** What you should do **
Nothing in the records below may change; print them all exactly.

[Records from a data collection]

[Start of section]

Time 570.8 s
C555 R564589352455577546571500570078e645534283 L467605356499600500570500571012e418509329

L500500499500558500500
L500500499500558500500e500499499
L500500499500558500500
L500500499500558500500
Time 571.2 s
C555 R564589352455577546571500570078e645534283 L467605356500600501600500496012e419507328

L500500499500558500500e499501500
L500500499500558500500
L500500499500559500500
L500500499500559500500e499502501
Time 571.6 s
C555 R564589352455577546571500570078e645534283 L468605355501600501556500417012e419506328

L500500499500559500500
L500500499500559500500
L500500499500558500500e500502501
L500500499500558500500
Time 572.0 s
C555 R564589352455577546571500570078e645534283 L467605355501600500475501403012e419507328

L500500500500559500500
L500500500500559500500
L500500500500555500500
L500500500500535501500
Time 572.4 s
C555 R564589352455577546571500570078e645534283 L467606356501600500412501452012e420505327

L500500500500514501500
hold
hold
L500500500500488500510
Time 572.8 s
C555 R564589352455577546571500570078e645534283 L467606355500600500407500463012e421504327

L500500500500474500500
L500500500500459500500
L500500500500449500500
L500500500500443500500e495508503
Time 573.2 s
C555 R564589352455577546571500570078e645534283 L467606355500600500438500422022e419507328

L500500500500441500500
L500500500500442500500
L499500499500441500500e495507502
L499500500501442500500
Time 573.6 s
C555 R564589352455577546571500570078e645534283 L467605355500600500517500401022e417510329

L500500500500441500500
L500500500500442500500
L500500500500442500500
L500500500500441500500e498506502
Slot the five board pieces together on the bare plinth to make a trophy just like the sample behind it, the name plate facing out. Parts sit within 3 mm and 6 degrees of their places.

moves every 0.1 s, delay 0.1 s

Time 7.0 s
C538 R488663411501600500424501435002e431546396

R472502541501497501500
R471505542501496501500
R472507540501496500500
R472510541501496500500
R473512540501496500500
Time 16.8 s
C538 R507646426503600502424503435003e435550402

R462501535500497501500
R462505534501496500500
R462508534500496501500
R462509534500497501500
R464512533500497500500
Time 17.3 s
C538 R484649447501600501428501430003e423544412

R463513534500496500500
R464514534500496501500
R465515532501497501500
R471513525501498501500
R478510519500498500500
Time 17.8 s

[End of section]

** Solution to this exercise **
Time 570.8 s
C555 R564589352455577546571500570078e645534283 L467605356499600500570500571012e418509329

L500500499500558500500
L500500499500558500500e500499499
L500500499500558500500
L500500499500558500500
Time 571.2 s
C555 R564589352455577546571500570078e645534283 L467605356500600501600500496012e419507328

L500500499500558500500e499501500
L500500499500558500500
L500500499500559500500
L500500499500559500500e499502501
Time 571.6 s
C555 R564589352455577546571500570078e645534283 L468605355501600501556500417012e419506328

L500500499500559500500
L500500499500559500500
L500500499500558500500e500502501
L500500499500558500500
Time 572.0 s
C555 R564589352455577546571500570078e645534283 L467605355501600500475501403012e419507328

L500500500500559500500
L500500500500559500500
L500500500500555500500
L500500500500535501500
Time 572.4 s
C555 R564589352455577546571500570078e645534283 L467606356501600500412501452012e420505327

L500500500500514501500
hold
hold
L500500500500488500510
Time 572.8 s
C555 R564589352455577546571500570078e645534283 L467606355500600500407500463012e421504327

L500500500500474500500
L500500500500459500500
L500500500500449500500
L500500500500443500500e495508503
Time 573.2 s
C555 R564589352455577546571500570078e645534283 L467606355500600500438500422022e419507328

L500500500500441500500
L500500500500442500500
L499500499500441500500e495507502
L499500500501442500500
Time 573.6 s
C555 R564589352455577546571500570078e645534283 L467605355500600500517500401022e417510329

L500500500500441500500
L500500500500442500500
L500500500500442500500
L500500500500441500500e498506502
Slot the five board pieces together on the bare plinth to make a trophy just like the sample behind it, the name plate facing out. Parts sit within 3 mm and 6 degrees of their places.

moves every 0.1 s, delay 0.1 s

Time 7.0 s
C538 R488663411501600500424501435002e431546396

R472502541501497501500
R471505542501496501500
R472507540501496500500
R472510541501496500500
R473512540501496500500
Time 16.8 s
C538 R507646426503600502424503435003e435550402

R462501535500497501500
R462505534501496500500
R462508534500496501500
R462509534500497501500
R464512533500497500500
Time 17.3 s
C538 R484649447501600501428501430003e423544412

R463513534500496500500
R464514534500496501500
R465515532501497501500
R471513525501498501500
R478510519500498500500
Time 17.8 s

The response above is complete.